Sampah merupakan sumber penyakit dan tempat berkembang biaknya vektor


penyakit seperti lalat, nyamuk, tikus, kecoa dsb. Selain itu sampah dapat
mencemari tanah dan menimbulkan gangguan kenyamanan dan estetika seperti
bau yang tidak sedap dan pemandangan yang tidak enak dilihat. Oleh karena itu
pengelolaan sampah sangat penting, untuk mencegah penularan penyakit
tersebut. Tempat sampah harus disediakan, sampah harus dikumpulkan setiap
hari dan dibuang ke tempat penampungan sementara. Bila tidak terjangkau oleh
pelayanan pembuangan sampah ke tempat pembuangan akhir dapat dilakukan
pemusnahan sampah dengan cara ditimbun atau dibakar.

c.

Sarana Pembuangan Air Limbah

Air limbah baik limbah pabrik atau limbah rumah tangga harus dikelola
sedemikian rupa agar tidak menjadi sumber penularan penyakit.
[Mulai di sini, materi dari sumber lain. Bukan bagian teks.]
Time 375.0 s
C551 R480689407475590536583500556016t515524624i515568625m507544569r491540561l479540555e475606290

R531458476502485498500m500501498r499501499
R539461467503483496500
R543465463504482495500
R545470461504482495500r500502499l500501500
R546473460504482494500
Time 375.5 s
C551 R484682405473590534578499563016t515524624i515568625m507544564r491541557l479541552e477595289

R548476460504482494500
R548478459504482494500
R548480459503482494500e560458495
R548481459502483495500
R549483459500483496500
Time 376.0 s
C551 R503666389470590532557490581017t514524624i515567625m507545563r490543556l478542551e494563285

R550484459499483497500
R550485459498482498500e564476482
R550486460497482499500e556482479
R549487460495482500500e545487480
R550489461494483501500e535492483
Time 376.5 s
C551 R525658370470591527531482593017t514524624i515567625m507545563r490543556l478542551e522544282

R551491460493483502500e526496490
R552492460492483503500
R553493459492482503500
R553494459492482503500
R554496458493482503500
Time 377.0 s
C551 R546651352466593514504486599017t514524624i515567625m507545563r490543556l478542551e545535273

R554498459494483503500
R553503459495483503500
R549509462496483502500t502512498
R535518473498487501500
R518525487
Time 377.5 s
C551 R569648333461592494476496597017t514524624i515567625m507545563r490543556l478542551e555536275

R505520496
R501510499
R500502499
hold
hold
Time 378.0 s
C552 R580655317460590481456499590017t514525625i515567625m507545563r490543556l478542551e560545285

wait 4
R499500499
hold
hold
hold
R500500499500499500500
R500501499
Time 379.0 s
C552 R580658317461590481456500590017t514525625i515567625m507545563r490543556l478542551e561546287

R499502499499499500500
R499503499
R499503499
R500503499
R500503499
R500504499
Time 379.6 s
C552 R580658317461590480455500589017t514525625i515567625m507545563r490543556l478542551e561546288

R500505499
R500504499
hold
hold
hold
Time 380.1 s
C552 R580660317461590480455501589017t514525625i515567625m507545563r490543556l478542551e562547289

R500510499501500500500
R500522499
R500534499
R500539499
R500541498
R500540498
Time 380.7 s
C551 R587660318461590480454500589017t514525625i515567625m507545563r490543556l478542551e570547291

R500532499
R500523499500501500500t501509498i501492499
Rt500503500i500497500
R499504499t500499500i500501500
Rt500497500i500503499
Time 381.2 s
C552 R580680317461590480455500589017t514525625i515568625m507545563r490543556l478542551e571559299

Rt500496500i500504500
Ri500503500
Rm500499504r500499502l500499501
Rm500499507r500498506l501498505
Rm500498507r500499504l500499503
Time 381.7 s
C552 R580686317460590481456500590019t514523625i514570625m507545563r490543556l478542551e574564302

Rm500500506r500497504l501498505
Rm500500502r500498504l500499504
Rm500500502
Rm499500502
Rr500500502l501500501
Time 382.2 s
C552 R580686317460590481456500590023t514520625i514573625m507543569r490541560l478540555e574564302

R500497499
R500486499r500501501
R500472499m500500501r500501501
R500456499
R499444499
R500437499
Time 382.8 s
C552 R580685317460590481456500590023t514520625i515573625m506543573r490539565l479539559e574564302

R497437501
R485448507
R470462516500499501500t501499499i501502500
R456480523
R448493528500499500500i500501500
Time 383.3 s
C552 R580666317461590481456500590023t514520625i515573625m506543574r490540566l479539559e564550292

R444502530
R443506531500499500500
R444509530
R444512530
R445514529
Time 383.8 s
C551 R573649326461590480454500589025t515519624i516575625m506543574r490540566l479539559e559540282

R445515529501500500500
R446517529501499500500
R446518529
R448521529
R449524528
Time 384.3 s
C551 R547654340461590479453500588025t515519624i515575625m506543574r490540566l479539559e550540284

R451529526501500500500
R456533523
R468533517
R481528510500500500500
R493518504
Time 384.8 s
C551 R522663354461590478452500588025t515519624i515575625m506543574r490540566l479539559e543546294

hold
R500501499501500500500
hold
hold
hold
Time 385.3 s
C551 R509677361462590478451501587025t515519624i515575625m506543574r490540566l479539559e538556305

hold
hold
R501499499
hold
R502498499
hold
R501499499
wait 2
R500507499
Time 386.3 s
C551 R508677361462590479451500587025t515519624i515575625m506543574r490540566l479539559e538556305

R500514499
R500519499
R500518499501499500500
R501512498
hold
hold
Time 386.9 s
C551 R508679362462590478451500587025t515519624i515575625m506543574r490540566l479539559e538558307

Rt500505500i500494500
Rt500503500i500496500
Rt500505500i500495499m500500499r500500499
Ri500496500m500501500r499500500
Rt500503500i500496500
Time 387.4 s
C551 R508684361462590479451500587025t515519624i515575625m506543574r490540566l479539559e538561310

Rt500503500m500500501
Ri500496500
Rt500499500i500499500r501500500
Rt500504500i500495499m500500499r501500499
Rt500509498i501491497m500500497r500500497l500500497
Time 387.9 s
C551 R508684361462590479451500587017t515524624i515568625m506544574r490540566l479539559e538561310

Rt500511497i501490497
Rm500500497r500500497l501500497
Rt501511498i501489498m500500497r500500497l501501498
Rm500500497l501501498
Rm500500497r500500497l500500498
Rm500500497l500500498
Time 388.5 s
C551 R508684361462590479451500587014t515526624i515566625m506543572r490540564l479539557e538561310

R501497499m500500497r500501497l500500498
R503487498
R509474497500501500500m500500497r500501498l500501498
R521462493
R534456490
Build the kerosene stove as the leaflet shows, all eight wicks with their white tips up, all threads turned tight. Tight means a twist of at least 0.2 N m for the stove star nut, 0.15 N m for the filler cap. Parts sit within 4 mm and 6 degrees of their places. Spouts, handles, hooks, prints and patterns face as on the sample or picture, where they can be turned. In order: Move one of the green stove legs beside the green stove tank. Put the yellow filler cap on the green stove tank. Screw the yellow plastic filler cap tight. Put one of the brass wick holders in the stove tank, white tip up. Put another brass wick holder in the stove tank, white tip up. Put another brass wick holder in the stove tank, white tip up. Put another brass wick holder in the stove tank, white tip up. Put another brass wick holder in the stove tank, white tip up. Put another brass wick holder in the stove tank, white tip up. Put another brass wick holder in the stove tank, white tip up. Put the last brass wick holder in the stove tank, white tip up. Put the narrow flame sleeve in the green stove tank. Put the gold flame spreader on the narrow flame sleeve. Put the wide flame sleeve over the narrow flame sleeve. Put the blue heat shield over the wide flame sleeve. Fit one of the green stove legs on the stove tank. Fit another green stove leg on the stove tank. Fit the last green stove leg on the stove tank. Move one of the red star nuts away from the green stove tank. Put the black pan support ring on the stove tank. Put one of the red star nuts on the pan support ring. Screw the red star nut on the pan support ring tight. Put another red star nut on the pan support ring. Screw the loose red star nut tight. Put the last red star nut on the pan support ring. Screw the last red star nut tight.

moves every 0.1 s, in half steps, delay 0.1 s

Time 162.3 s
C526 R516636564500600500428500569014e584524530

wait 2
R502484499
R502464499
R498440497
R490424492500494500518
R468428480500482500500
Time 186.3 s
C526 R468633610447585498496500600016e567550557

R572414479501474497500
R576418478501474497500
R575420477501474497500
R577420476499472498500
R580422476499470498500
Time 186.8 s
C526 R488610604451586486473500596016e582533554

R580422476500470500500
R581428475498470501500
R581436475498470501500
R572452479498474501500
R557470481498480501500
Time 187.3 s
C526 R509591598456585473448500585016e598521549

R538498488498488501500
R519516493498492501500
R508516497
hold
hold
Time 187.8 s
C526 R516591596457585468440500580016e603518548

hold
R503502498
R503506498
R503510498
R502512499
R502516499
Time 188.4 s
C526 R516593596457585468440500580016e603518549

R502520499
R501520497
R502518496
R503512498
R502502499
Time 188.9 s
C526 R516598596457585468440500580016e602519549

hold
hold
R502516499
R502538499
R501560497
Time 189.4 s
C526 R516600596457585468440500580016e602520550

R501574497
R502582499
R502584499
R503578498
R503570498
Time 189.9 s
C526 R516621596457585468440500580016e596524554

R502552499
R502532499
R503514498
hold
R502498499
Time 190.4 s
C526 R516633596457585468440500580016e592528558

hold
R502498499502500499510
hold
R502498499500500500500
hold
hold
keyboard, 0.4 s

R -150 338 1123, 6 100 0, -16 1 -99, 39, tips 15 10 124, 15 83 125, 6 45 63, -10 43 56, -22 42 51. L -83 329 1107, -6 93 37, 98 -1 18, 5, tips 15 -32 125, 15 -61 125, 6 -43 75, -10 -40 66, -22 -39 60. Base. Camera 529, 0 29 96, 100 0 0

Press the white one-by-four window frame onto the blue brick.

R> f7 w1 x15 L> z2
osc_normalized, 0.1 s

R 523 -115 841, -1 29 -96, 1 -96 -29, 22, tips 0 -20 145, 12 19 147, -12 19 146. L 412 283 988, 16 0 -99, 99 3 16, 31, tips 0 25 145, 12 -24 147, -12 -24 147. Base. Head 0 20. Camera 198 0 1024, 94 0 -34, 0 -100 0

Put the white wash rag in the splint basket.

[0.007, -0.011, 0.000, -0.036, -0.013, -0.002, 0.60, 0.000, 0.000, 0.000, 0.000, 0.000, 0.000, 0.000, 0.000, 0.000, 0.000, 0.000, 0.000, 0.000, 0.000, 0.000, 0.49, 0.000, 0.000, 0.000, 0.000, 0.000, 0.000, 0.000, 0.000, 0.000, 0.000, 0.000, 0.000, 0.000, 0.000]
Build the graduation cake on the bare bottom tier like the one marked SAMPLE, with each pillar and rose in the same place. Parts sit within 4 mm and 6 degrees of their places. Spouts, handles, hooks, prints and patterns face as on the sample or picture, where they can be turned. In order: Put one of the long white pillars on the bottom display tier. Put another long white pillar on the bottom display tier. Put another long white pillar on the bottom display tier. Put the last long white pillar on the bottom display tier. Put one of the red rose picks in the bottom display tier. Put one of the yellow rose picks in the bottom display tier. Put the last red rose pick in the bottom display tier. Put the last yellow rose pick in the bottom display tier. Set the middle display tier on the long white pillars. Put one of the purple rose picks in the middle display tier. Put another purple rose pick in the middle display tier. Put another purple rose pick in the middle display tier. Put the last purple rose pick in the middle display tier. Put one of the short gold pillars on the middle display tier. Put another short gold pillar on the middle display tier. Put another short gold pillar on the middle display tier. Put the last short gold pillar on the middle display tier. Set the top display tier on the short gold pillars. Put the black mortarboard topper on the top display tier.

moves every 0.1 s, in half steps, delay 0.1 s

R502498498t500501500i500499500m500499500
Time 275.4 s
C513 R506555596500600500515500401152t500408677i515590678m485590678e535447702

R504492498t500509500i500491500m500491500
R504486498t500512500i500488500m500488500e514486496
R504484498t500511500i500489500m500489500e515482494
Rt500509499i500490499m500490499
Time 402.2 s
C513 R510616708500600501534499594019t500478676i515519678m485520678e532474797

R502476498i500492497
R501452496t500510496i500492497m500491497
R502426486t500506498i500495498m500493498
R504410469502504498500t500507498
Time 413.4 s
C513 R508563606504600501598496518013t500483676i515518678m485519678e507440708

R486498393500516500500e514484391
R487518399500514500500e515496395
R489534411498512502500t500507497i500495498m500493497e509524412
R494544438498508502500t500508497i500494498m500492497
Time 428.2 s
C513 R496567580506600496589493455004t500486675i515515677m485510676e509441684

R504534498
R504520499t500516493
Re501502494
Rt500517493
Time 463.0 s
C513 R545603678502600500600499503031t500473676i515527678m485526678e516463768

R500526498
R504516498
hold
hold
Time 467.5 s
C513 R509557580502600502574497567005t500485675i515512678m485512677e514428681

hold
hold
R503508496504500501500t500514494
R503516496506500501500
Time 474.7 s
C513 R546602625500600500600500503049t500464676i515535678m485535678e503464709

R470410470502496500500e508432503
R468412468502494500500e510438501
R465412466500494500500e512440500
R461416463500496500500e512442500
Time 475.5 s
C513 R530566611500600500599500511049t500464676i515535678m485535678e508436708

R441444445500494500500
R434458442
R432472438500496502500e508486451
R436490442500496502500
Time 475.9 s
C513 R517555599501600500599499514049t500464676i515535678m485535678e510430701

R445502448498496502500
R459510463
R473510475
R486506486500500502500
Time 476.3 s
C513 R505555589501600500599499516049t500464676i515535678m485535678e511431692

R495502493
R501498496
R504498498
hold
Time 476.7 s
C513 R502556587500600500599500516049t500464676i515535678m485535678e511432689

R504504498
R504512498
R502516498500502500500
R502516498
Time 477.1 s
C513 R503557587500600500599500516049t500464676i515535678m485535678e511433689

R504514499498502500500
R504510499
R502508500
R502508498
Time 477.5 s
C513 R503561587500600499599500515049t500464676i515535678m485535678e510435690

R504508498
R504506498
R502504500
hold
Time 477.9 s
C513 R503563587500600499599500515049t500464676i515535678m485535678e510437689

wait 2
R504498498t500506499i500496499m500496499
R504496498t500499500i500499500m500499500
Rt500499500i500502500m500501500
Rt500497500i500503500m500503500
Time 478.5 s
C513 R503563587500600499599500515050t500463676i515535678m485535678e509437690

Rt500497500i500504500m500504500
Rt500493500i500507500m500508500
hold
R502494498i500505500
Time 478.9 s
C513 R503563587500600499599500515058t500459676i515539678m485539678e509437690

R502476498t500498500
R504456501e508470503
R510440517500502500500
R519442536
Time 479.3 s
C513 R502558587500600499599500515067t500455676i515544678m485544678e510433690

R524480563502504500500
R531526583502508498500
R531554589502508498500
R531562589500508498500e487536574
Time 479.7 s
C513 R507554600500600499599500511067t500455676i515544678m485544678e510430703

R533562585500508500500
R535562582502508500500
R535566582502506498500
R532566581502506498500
Sarana
pembuangan air limbah yang tidak memenuhi syarat akan menimbulkan bau,
mengganggu estetika dan dapat menjadi tempat perindukan nyamuk dan
bersarangnya tikus, kondisi ini dapat berpotensi menularkan penyakit seperti
leptospirosis, filariasis untuk daerah yang endemis filaria. Bila ada saluran
pembuangan air limbah di halaman, secara rutin harus dibersihkan, agar air
limbah dapat mengalir, sehingga tidak menimbulkan bau yang tidak sedap dan
tidak menjadi tempat perindukan nyamuk.